President Rodrigo Chaves, who took office nearly a year ago, is promising to send “urgent legal reforms” on gun control, extradition, phone tapping and preventive detention to Congress next month. Security officials have been blasting judges for releasing gang suspects to house arrest, monitored by ankle bracelets, saying such practices belong to a more peaceful past.

“We didn’t have the reality that we have right now,” Deputy Security Minister Daniel Calderón said.

But the courts are not the only concern, Calderón said. Budget cuts in recent years have weakened the police force. Now, he said, a shift is underway “to concentrate not just on international drug trafficking but also on attacking these local gangs.”

In Bella Vista, that approach is evident.
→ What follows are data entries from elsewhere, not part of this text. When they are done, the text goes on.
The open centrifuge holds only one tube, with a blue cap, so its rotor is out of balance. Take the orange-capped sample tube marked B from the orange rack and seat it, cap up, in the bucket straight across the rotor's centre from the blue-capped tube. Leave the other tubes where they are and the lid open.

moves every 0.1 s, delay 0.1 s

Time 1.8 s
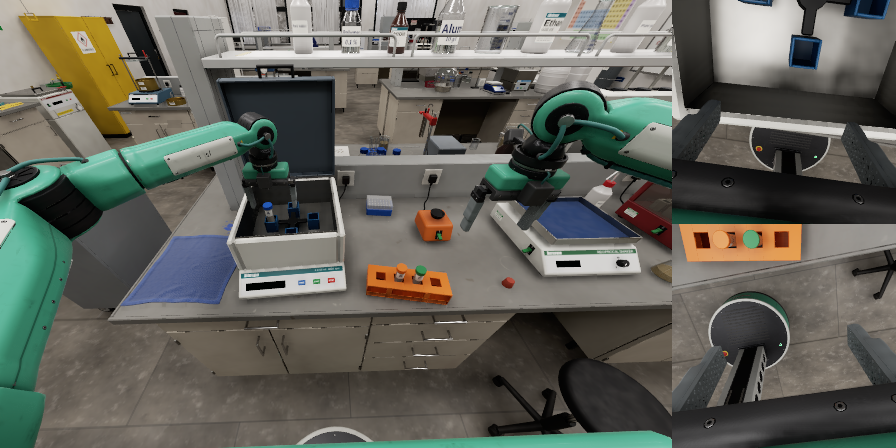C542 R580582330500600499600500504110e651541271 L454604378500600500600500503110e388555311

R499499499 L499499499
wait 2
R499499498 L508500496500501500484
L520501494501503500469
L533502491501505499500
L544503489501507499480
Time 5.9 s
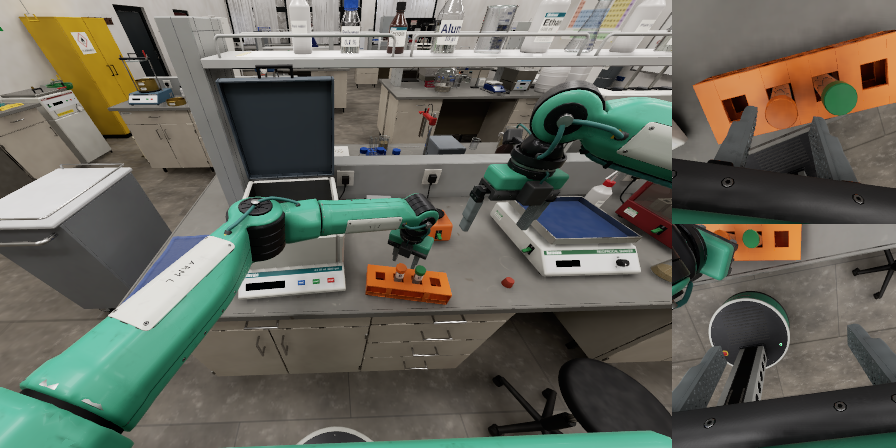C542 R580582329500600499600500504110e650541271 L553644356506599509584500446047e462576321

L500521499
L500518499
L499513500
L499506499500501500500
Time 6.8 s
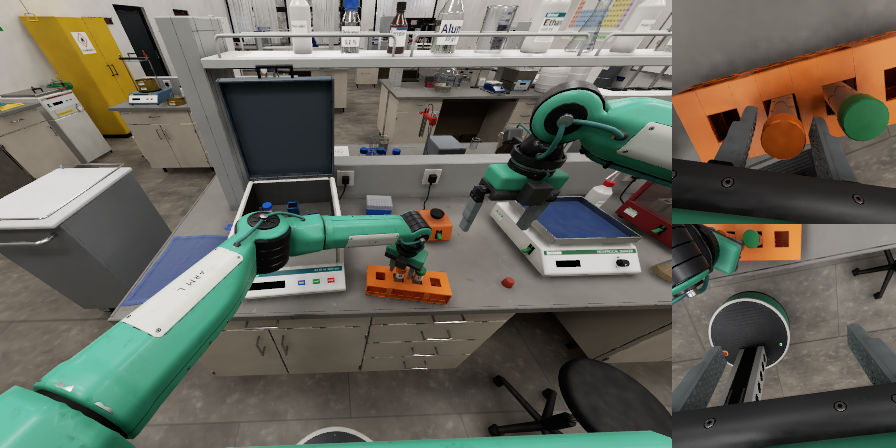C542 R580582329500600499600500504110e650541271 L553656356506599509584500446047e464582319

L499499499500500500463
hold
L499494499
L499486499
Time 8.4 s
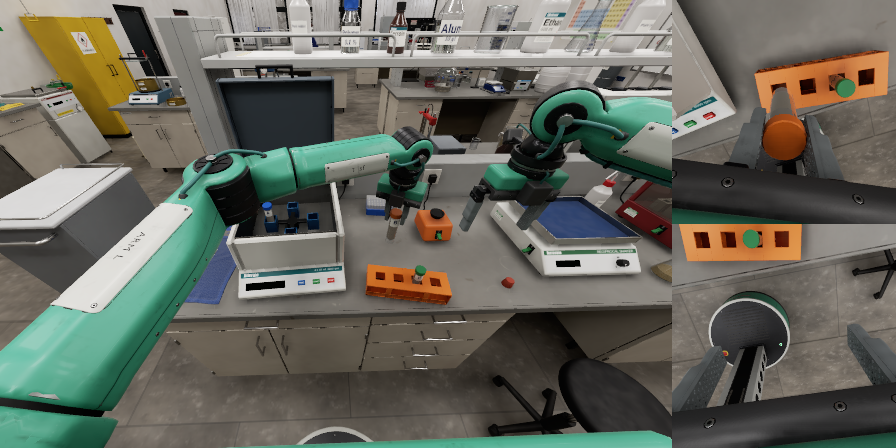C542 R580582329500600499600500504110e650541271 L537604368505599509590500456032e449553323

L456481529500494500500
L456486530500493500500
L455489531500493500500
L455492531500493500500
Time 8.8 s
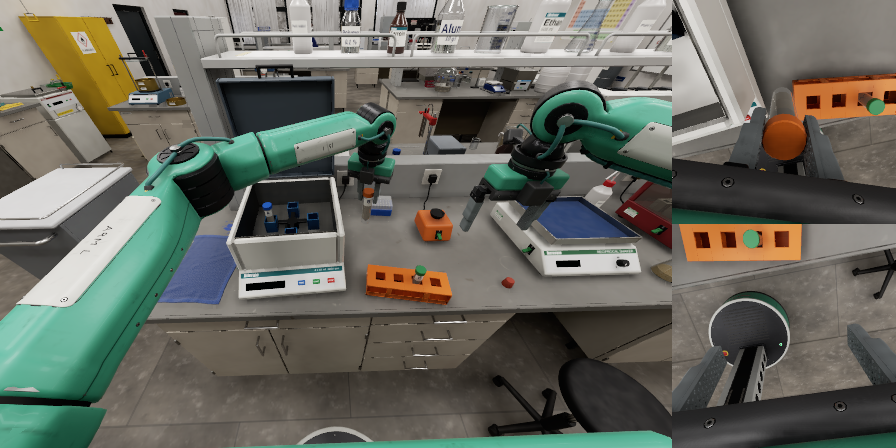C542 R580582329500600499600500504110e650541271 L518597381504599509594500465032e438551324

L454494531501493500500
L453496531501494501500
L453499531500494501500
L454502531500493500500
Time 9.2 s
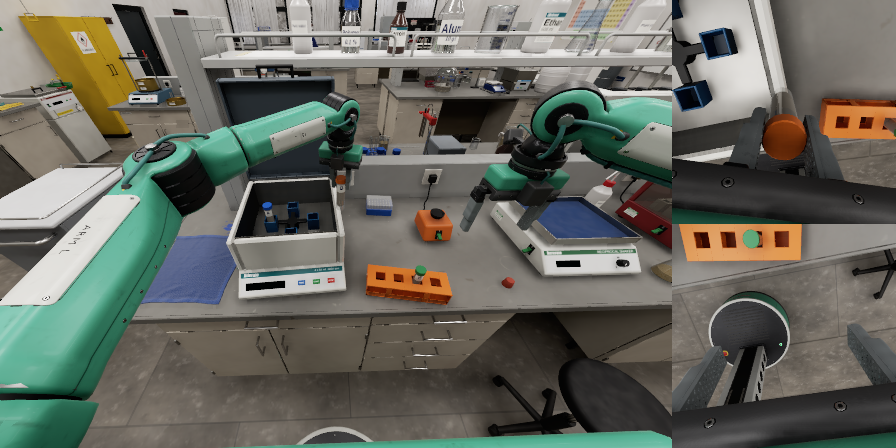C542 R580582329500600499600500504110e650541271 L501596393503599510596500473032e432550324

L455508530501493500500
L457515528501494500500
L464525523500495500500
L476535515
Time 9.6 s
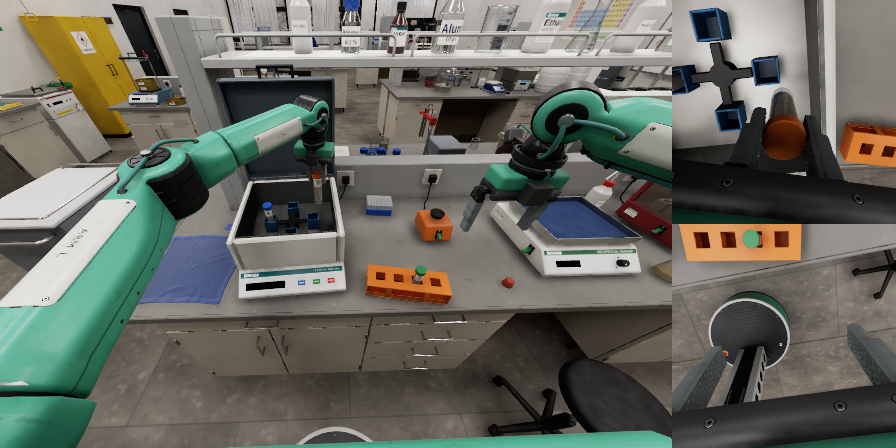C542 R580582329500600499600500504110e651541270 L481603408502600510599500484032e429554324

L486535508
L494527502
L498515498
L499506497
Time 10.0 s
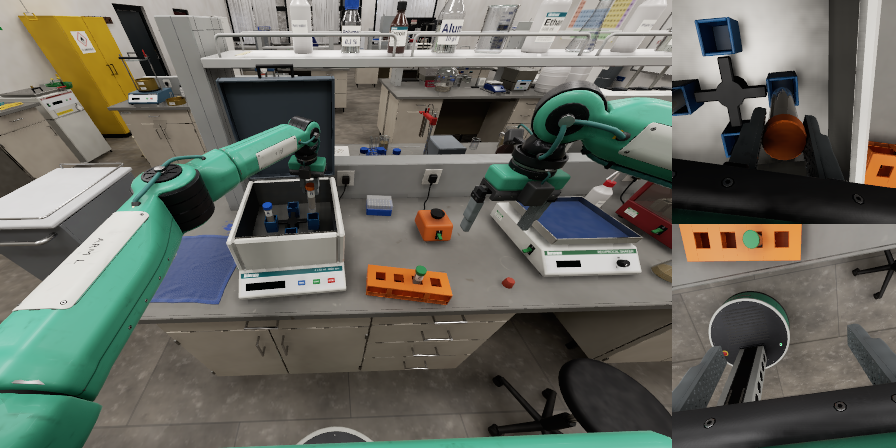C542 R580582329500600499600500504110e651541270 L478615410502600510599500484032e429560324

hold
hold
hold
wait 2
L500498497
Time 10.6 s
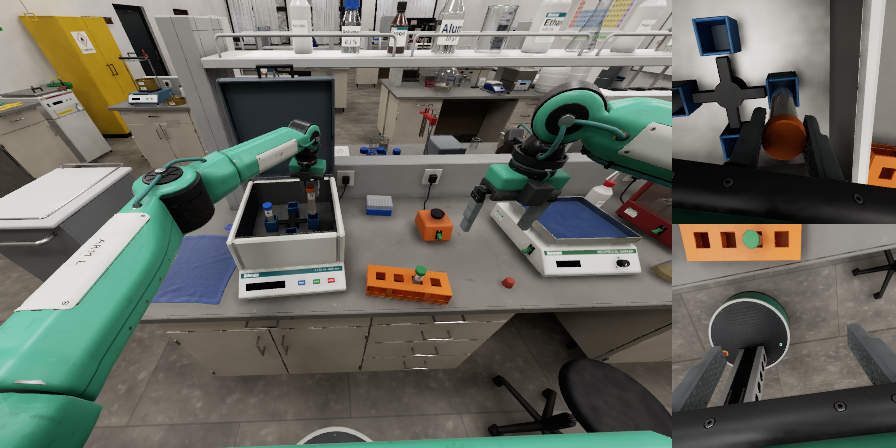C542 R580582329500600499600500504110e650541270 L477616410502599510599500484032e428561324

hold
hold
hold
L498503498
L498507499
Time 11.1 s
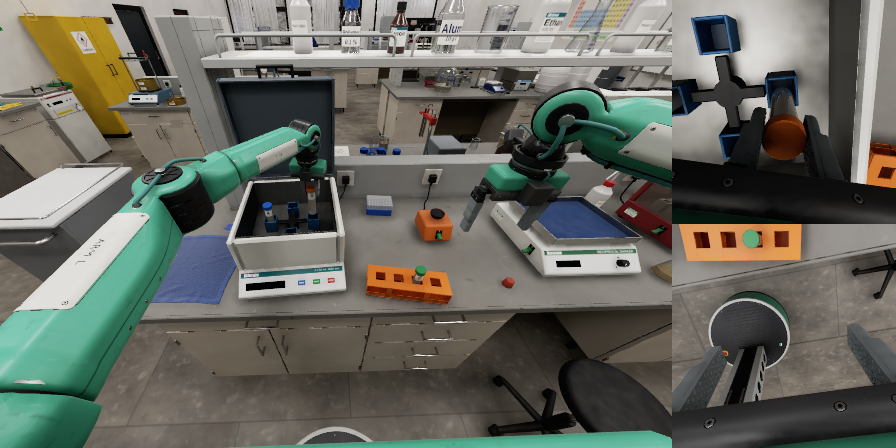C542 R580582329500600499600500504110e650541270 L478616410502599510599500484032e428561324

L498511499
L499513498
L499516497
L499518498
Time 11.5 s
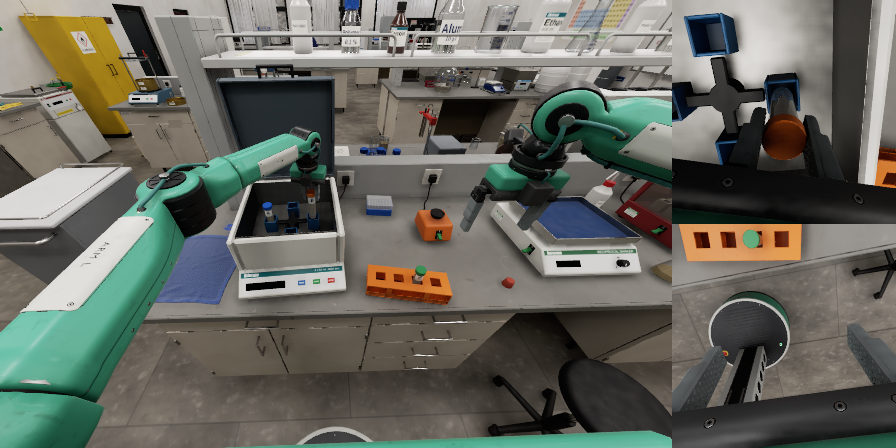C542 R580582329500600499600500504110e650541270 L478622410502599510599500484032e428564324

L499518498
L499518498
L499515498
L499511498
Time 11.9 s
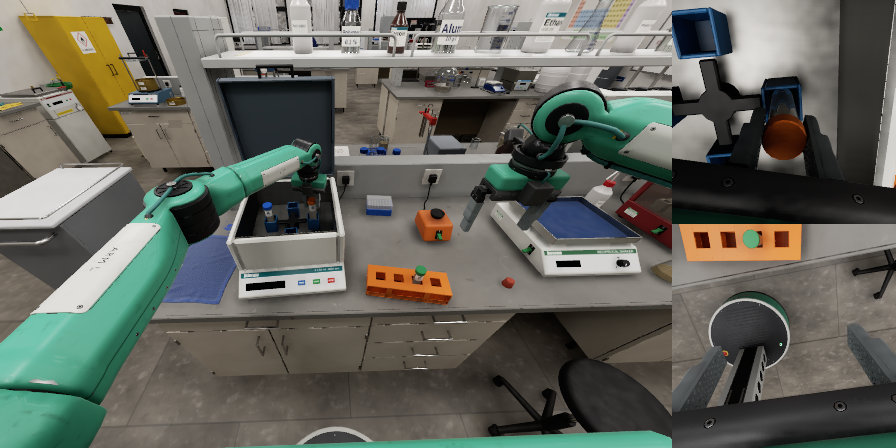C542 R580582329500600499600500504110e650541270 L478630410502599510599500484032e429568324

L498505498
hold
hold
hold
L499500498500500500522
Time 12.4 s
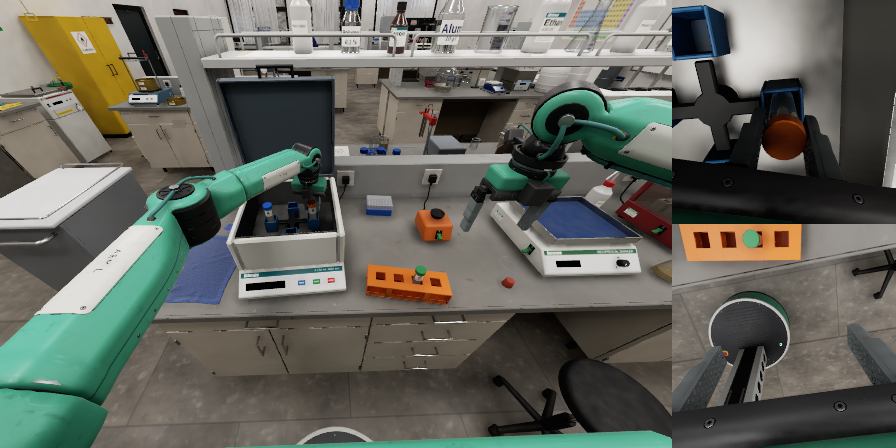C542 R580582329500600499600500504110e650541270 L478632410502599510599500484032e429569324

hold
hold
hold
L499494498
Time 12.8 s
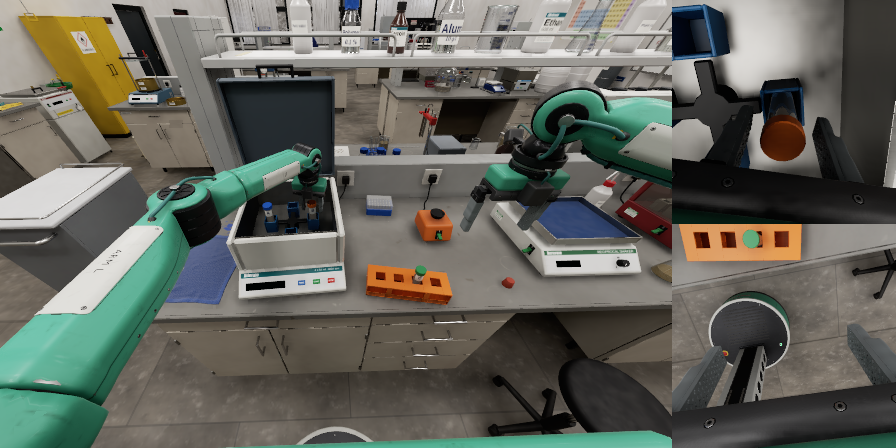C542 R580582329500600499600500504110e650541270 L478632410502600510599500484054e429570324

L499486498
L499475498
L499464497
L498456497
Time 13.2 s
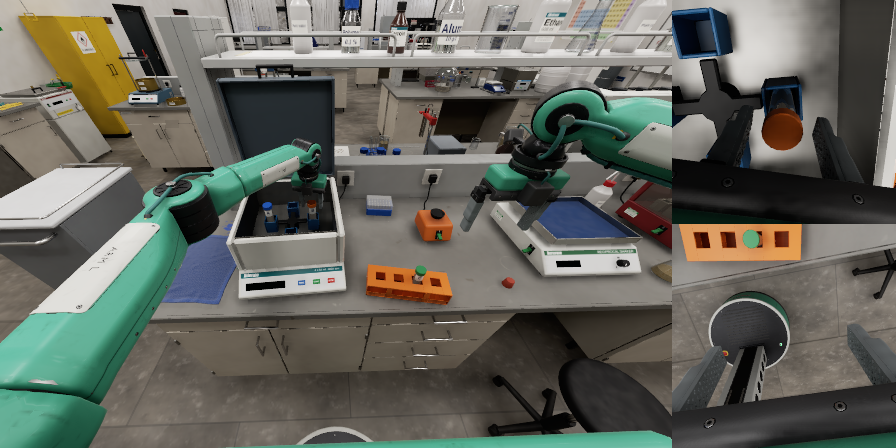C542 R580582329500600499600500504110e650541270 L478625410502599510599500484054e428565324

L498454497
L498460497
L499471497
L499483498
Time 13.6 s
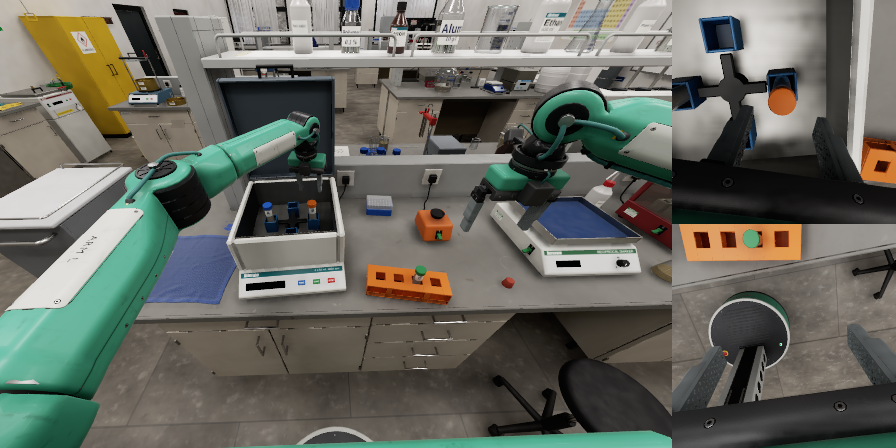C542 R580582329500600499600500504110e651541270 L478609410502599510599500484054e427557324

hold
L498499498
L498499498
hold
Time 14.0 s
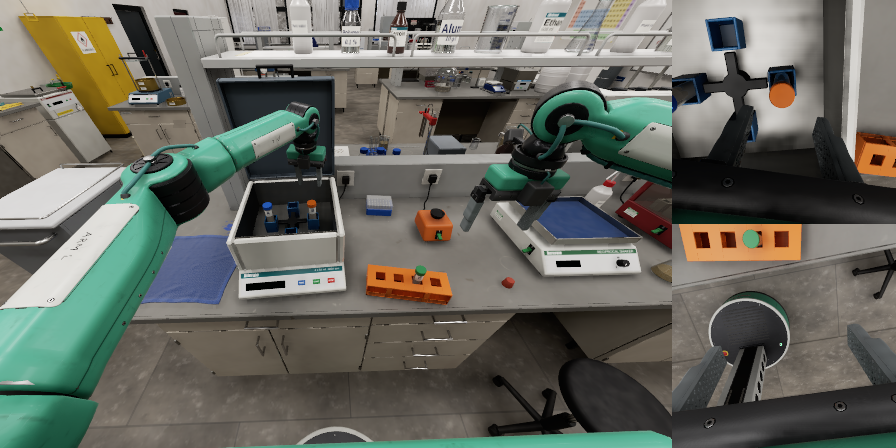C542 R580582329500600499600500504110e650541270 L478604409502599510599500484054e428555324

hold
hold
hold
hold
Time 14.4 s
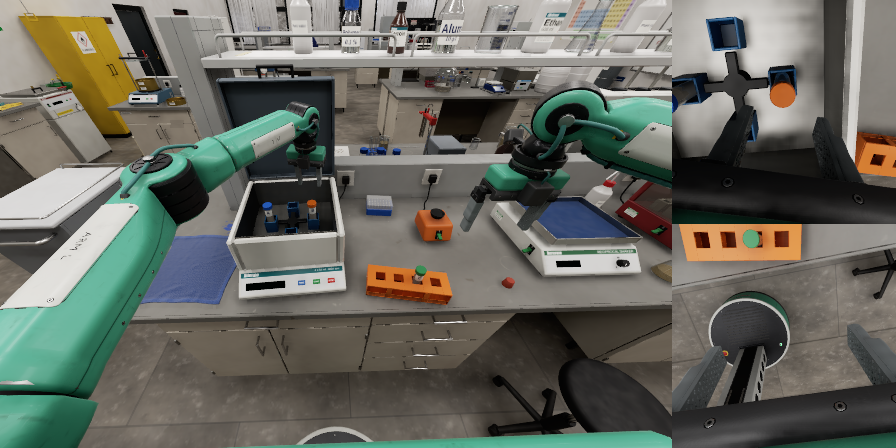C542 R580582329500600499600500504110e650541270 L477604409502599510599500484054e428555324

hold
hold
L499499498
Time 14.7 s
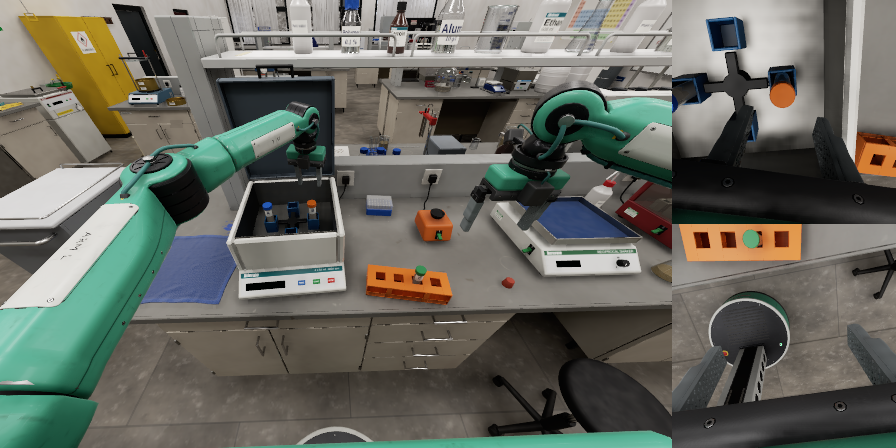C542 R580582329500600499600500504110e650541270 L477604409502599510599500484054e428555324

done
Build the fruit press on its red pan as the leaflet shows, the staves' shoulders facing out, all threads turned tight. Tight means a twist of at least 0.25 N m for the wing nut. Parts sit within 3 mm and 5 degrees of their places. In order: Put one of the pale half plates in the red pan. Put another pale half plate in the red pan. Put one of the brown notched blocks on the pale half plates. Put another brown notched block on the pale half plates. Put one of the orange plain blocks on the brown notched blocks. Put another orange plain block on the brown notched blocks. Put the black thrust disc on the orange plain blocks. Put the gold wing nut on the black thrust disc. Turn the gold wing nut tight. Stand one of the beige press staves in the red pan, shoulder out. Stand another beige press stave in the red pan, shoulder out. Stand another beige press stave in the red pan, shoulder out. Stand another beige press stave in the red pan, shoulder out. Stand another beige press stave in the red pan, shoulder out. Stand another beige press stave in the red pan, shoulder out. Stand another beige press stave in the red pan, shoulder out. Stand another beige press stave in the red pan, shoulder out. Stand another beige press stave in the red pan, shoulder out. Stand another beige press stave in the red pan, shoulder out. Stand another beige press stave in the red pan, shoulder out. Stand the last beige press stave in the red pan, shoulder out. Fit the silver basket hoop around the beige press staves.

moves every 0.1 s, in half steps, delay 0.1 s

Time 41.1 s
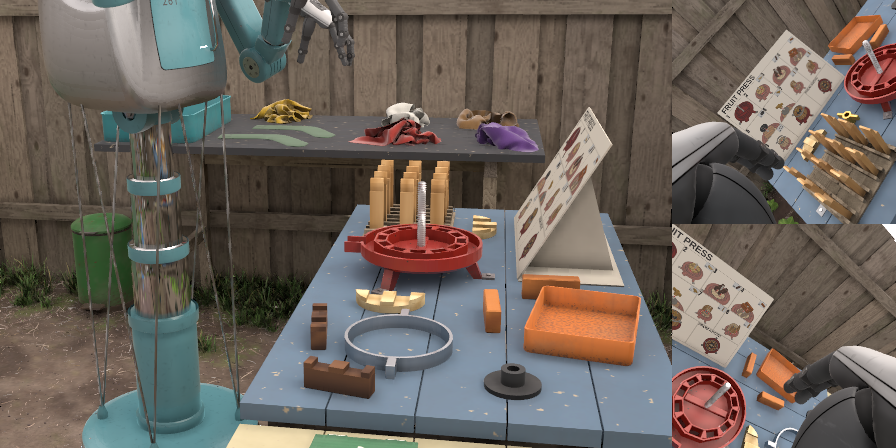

After the 21-year-old man was gunned down in January, police swarmed the neighborhood, a helicopter swooping in and an armored vehicle known as “the Beast” trundling along the potholed roads. “We called it a war,” Sandí said.

Even the police acknowledge that aggressive law enforcement alone will not solve the problem. Sandí says a lack of well-paying jobs and educational support is pushing young people into the vortex of illegal drugs. The coronavirus pandemic battered Costa Rica’s tourist economy, and unemployment still hovers around 12 percent. Public services in the country of 5 million have been strained by the arrival of waves of migrants fleeing an increasingly dictatorial government in neighboring Nicaragua.

In vulnerable areas, drugs have become an escape, Sandí said. “It’s as if you forget your problems a little bit. Nothing else matters — just using.”

She knows the feeling well. Years ago, she said, she walked out on an abusive husband and struggled to support her three children. She wound up leaving them with her mother while she worked as a nanny. She tried her first drink — half a bottle of beer — at a bar with an acquaintance. Soon she was downing six or seven. Next, it was marijuana.

“Then the white powder came. People called it cocaine,” she said. She ended up addicted to crack. “You felt like your head was going to explode, but it was so beautiful.” Above all, it was the thing that made the pain go away.

“I thought no one loved me. Not even my mother.”

She was saved by prayer and her Christian faith, she said. But for her neighborhood, in the grip of a drug crisis, salvation seems remote.

“Many of the young people here,” she said, “are lost.”